We leave the clogged streets behind and bounce down into Los Laureles Canyon, which feeds the giant sediment basin we’d seen an hour earlier.
Men driving backhoes are patching the roads when we enter a neighborhood called San Bernardo. Homes here are built from discarded garage doors and plywood. Romo estimates some 400 families live in them, one of the canyon’s few legal settlements.
They came in 2004 from the Alamar River, east of here, driven out by the risks of flooding. Romo says many earn $70 each week at nearby South Korean maquiladoras and pay $200 monthly for their mortgages.
“Three years ago this was a ranch,” Romo says. “It was pristine. It was beautiful. [Now] it’s completely gone. Nothing left.”

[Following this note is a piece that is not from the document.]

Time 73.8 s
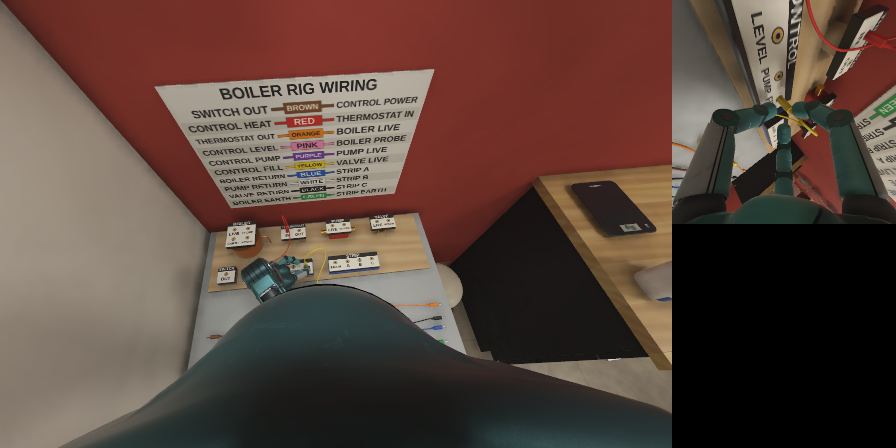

We hop out of the van, and survey the land. This is where Romo’s work with the estuary’s Coastal Training Program is put into practice. He says his role is that of facilitator, helping people on both sides of the border solve cross-border problems. San Bernardo residents don’t know they’re polluting, he says, though he and others are helping educate them. Residents are slowly learning – and getting worried.
“They’re just concerned that their families are being exposed to wastewater, to lots of pollutants,” he says. “Their understanding of environmental issues is greater. But it’s a difficult task to educate a whole canyon.”
Romo kicks at the soft silt on the ground. This is what’s slowly killing the estuary, he says. It’s evidenced a few hundred feet away, where a home is perched atop a concrete slab. The earth beneath it is giving way. Soon, a heavy rainfall will claim another home.
The road deteriorates the further we go. The rain cut gullies a foot deep. A half-dozen people – men, women, and children – are working in the street, filling the fresh gaps with tires, rocks, mud, anything. Their brows are wet with sweat.
“This is interesting,” Romo says, pointing to the horizon. “From here, you can see downtown San Diego, the Marriott.”
The connection between the colonias and the high rises in the distance, he says, is obvious.
Editor’s Note: The original version of this story wrongly stated that the Tijuana workers discussed were typically earning $70 a month. They earn $70 a week.